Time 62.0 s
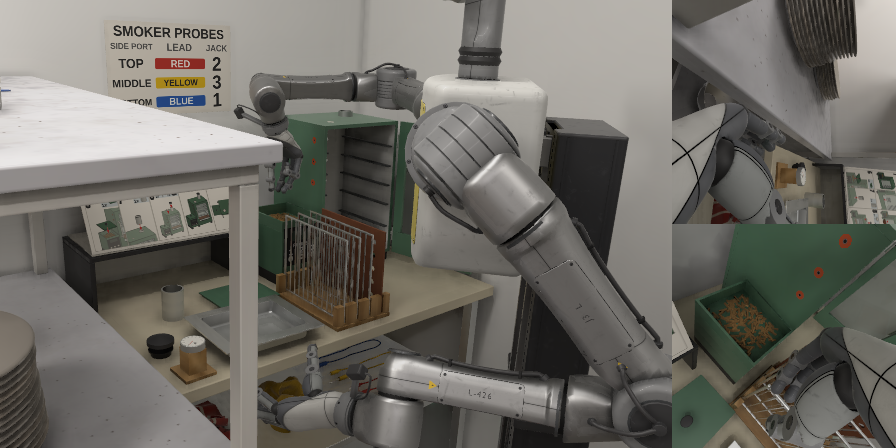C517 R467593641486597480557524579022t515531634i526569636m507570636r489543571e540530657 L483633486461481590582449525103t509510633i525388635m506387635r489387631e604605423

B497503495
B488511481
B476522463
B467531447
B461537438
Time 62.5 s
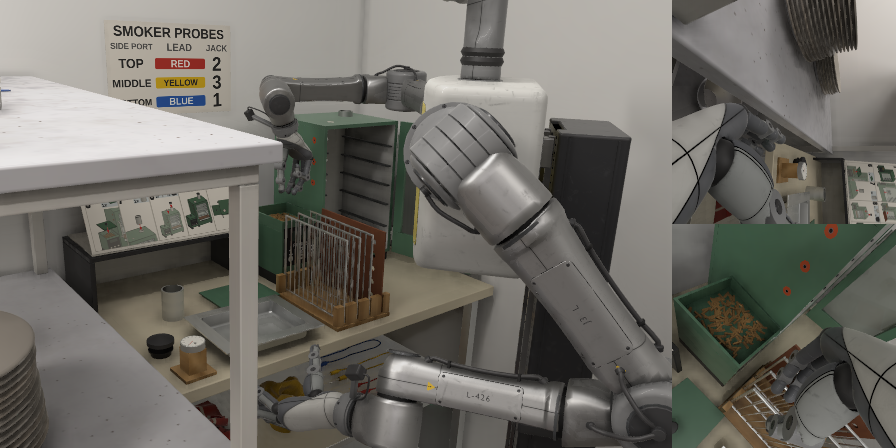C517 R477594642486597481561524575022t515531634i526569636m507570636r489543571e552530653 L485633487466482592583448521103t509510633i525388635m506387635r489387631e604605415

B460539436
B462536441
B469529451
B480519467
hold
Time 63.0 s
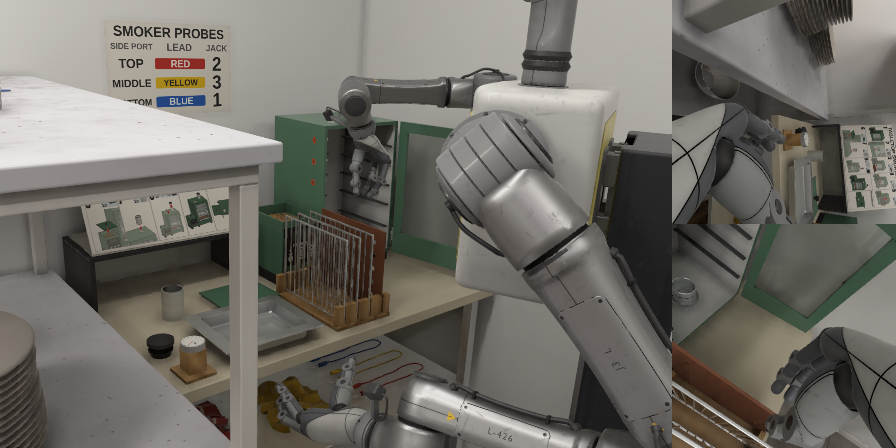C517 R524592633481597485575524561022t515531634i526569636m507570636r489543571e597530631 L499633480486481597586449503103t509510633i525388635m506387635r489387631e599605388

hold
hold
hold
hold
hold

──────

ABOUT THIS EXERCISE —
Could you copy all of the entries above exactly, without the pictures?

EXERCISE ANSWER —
Time 62.0 s
C517 R467593641486597480557524579022t515531634i526569636m507570636r489543571e540530657 L483633486461481590582449525103t509510633i525388635m506387635r489387631e604605423

B497503495
B488511481
B476522463
B467531447
B461537438
Time 62.5 s
C517 R477594642486597481561524575022t515531634i526569636m507570636r489543571e552530653 L485633487466482592583448521103t509510633i525388635m506387635r489387631e604605415

B460539436
B462536441
B469529451
B480519467
hold
Time 63.0 s
C517 R524592633481597485575524561022t515531634i526569636m507570636r489543571e597530631 L499633480486481597586449503103t509510633i525388635m506387635r489387631e599605388

hold
hold
hold
hold
hold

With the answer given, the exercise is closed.